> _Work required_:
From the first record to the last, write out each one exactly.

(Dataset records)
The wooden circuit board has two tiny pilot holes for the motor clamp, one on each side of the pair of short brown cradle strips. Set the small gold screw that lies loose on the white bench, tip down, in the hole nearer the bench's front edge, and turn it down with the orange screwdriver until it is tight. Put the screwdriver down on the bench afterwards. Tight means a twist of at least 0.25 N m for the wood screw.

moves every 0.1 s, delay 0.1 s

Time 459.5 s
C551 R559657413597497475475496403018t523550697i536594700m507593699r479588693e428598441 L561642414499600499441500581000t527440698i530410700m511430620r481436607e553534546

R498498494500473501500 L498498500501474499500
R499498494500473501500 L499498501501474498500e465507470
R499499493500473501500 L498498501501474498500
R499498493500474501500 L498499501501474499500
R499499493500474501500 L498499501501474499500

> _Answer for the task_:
The wooden circuit board has two tiny pilot holes for the motor clamp, one on each side of the pair of short brown cradle strips. Set the small gold screw that lies loose on the white bench, tip down, in the hole nearer the bench's front edge, and turn it down with the orange screwdriver until it is tight. Put the screwdriver down on the bench afterwards. Tight means a twist of at least 0.25 N m for the wood screw.

moves every 0.1 s, delay 0.1 s

Time 459.5 s
C551 R559657413597497475475496403018t523550697i536594700m507593699r479588693e428598441 L561642414499600499441500581000t527440698i530410700m511430620r481436607e553534546

R498498494500473501500 L498498500501474499500
R499498494500473501500 L499498501501474498500e465507470
R499499493500473501500 L498498501501474498500
R499498493500474501500 L498499501501474499500
R499499493500474501500 L498499501501474499500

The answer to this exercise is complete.